Child Maintenance for Self-Employed Parents

How the CMS calculates maintenance when you're self-employed, a company director, or have variable income.

Quick Answer

For self-employed parents, the CMS uses your taxable income from your latest Self Assessment tax return (as reported to HMRC). This includes:

  • Sole trader profits (after allowable expenses)
  • Partnership income share
  • Director's salary AND dividends

Know your taxable income? Calculate your maintenance now.

How Self-Employed Income is Assessed

The Child Maintenance Service (CMS) doesn't look at your business turnover or bank balance. Instead, they use data directly from HMRC based on your tax returns.

What Counts as Income

Sole Trader Profits

Your taxable profit after allowable business expenses

Partnership Income

Your share of partnership profits

Director's Salary

PAYE salary from your limited company

Dividends

Dividend income from your company shares

What Doesn't Count

Business Turnover

Your total sales/revenue is irrelevant - only taxable profit matters

Retained Profits

Money left in the business (not paid as salary/dividends) - though this can be challenged

Capital Assets

Business equipment, property, or vehicles

Important: Income Can Be Challenged

The receiving parent can ask the CMS to look at "additional income" if they believe you're keeping money in the business to reduce maintenance, or if your lifestyle doesn't match your declared income. This is called a "variation" and can include retained profits or diversion of income.

Limited Company Directors

If you run a limited company, the CMS counts both your salary AND dividends as income. A common strategy of paying yourself a small salary plus dividends doesn't reduce your child maintenance assessment.

Example: Company Director

Director pays themselves £12,570 salary + £40,000 dividends

  • Total income for CMS: £52,570
  • Weekly income: £1,011
  • For 2 children: approx £161/week (£700/month)

Variable Income

Self-employed income often varies year to year. The CMS uses your most recent tax return, which can cause issues if:

  • You had an unusually good or bad year
  • Your income has changed significantly since your last return
  • You've just started or closed a business

Income Change of 25%+

If your current income is 25% higher or lower than your last tax return, you can ask the CMS to reassess using your current income. You'll need to provide evidence like recent accounts or tax calculations.

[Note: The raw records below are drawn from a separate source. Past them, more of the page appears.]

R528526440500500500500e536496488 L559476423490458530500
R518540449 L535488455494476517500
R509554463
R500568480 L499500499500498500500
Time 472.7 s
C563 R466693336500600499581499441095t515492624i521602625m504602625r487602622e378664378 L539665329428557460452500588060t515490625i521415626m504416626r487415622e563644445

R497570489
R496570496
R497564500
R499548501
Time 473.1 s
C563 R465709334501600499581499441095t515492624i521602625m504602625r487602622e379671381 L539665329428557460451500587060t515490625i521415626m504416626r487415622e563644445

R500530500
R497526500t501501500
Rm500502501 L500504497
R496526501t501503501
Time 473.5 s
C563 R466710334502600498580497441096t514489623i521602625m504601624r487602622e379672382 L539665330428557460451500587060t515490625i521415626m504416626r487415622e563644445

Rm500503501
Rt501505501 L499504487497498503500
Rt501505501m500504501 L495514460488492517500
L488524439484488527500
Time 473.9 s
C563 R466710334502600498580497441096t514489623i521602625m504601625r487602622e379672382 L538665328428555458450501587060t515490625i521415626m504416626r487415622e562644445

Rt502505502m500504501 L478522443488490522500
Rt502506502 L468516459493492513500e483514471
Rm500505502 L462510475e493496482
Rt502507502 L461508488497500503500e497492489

Calculate Your Maintenance

Enter your taxable income (from your tax return) to see your estimated child maintenance.

Self-Employed FAQs

Can I reduce maintenance by keeping money in the business?

Technically, retained profits aren't counted. However, the other parent can apply for a "variation" if they believe you're artificially reducing your income. The CMS can then investigate.

What if I made a loss this year?

If your taxable income is zero or negative, you'd likely fall into the Nil Rate or Flat Rate band. However, the CMS may look at your lifestyle and assets if a loss seems inconsistent with your standard of living.

Do pension contributions reduce my income?

Yes, pension contributions are deducted before calculating maintenance. This applies whether you're employed or self-employed.

How often is my income reassessed?

The CMS automatically updates your assessment each year when new HMRC data becomes available (usually after you file your tax return). You can also request a review if your income changes by 25% or more.